CyberRwanda is a digital health intervention designed to increase knowledge of family planning and reproductive health (FP/RH) and access to youth-friendly services in Rwanda. Sixty schools in eight districts were randomized 1:1:1 to one of two CyberRwanda implementation models—self-service (tablet-only) or facilitated (tablet, activity booklet, peer facilitators)—or to control. Students aged 12–19 years were randomly selected to participate. Baseline and 12-month midline surveys assessed intermediate (secondary) outcomes of FP/RH and HIV knowledge, attitudes/beliefs, self-efficacy, and behavior. Prevalence differences (PDs) were estimated using generalized linear mixed models. There were 5,767 midline participants (51% female, mean/median age: 16 years, 29.9% sexually active). Those in CyberRwanda schools had higher knowledge of emergency contraception (57.3% vs. 47.5%, PD: 0.09, 95% confidence interval [CI]: 0.05–0.13); greater confidence in providing consent (73.3% vs. 68.1%, PD: 0.05, 95% CI: 0.01–0.08), negotiating partner's contraceptive use (88.3% vs. 85.0%, PD: 0.03, 95% CI: 0.01–0.06), and accessing/using contraceptive services (95.6% vs. 91.8%, PD: 0.03, 95% CI: 0.02–0.05); and more favorable views on FP/RH services (54.5% vs. 48.5%, PD: 0.06, 95% CI: 0.02–0.11) and condoms (76.9% vs. 71.3%, PD: 0.06, 95% CI: 0.03–0.08) compared to control. No significant differences in HIV/fertility knowledge, confidence in accessing HIV testing, or condom use were observed. CyberRwanda increased FP/RH knowledge, supportive attitudes/beliefs, self-efficacy, and behavior at 12 months. The 24-month endline analysis will reveal whether CyberRwanda's benefits on intermediate outcomes result in changes to the primary outcomes, including contraception use and childbearing.

中文翻译:

网络卢旺达的影响之路:青少年计划生育知识、信念、自我效能和行为的整群随机试验的结果

Cyber​​Rwanda 是一项数字健康干预措施,旨在增加卢旺达的计划生育和生殖健康 (FP/RH) 知识以及获得青年友好服务的机会。

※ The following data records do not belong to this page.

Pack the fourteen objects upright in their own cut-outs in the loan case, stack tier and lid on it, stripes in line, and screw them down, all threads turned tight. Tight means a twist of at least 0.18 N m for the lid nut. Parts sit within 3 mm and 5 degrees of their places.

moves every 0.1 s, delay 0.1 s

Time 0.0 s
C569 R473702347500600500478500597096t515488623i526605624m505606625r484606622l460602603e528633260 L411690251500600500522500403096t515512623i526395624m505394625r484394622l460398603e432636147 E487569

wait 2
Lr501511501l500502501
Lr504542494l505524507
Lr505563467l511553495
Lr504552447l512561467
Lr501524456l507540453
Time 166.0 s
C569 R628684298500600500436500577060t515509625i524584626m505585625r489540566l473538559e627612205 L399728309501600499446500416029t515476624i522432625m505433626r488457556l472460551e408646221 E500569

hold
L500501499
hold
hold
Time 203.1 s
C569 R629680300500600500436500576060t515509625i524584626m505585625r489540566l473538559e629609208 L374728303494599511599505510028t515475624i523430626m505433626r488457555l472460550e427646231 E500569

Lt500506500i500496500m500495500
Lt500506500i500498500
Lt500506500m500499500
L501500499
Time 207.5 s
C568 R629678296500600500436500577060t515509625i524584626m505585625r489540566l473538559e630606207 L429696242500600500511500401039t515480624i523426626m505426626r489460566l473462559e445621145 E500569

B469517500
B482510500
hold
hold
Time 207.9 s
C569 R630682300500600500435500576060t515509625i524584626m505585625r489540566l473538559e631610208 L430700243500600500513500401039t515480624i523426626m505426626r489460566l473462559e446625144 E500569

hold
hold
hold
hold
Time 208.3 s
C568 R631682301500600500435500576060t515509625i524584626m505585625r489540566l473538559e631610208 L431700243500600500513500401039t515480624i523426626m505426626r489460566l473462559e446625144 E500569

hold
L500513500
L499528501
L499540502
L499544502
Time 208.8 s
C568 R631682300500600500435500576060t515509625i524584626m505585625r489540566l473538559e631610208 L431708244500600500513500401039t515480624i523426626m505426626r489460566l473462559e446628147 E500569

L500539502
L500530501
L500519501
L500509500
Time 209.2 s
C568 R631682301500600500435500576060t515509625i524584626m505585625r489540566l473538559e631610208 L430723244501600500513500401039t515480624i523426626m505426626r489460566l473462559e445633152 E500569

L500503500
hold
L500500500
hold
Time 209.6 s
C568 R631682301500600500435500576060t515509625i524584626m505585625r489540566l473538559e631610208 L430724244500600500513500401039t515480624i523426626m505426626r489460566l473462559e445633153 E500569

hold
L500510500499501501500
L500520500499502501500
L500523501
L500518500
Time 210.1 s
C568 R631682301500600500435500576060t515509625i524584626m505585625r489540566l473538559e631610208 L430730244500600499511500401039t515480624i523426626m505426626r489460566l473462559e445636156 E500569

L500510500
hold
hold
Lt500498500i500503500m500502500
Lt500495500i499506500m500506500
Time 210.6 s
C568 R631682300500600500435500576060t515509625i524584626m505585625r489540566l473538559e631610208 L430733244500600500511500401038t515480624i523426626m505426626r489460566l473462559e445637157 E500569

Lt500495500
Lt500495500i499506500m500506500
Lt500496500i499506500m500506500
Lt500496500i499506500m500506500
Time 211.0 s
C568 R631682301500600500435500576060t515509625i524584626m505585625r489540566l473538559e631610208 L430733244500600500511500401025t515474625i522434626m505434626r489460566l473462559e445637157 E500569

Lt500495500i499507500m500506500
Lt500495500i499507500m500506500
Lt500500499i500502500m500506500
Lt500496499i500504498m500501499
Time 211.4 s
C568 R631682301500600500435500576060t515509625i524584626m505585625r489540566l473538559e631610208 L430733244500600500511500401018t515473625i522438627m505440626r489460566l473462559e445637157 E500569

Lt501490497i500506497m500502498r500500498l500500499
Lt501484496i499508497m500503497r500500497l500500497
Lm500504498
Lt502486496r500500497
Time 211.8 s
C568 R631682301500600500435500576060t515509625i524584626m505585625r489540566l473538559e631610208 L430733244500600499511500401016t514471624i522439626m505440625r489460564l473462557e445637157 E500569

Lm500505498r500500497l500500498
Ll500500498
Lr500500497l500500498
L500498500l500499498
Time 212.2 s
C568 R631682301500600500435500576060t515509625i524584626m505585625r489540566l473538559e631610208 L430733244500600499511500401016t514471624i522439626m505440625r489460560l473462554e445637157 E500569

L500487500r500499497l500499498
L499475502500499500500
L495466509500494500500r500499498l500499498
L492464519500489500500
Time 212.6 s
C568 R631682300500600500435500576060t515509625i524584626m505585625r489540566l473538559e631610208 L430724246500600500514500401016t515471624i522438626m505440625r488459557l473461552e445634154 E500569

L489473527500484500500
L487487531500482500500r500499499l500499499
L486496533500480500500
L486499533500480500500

八个学区的 60 所学校按照 1:1:1 的比例随机分配到两种 Cyber​​Rwanda 实施模式之一:自助服务(仅平板电脑)或辅助(平板电脑、活动手册、同伴辅导员)或对照。 12-19岁的学生被随机选择参加。基线和 12 个月中线调查评估了 FP/RH 和 HIV 知识、态度/信念、自我效能和行为的中间(次要)结果。使用广义线性混合模型估计患病率差异(PD)。共有 5,767 名中线参与者(51% 为女性,平均/中位年龄:16 岁,29.9% 性活跃)。网络卢旺达学校的学生对紧急避孕知识较高(57.3% vs. 47.5%,PD:0.09,95% 置信区间 [CI]:0.05–0.13);更有信心提供同意(73.3% vs. 68.1%,PD:0.05,95% CI:0.01–0.08),谈判伙伴使用避孕药具(88.3% vs. 85.0%,PD:0.03,95% CI:0.01–0.06) ,以及获得/使用避孕服务(95.6% vs. 91.8%,PD:0.03,95% CI:0.02–0.05);对计划生育/生殖健康服务(54.5% vs. 48.5%,PD:0.06,95% CI:0.02–0.11)和安全套(76.9% vs. 71.3%,PD:0.06,95% CI:0.03–0.08)持更有利的看法)与对照相比。在艾滋病毒/生育知识、获得艾滋病毒检测的信心或安全套使用方面没有观察到显着差异。 Cyber​​Rwanda 在 12 个月时提高了 FP/RH 知识、支持态度/信念、自我效能和行为。 24 个月的期末分析将揭示 Cyber​​Rwanda 对中间结果的益处是否会导致主要结果的变化,包括避孕措施的使用和生育。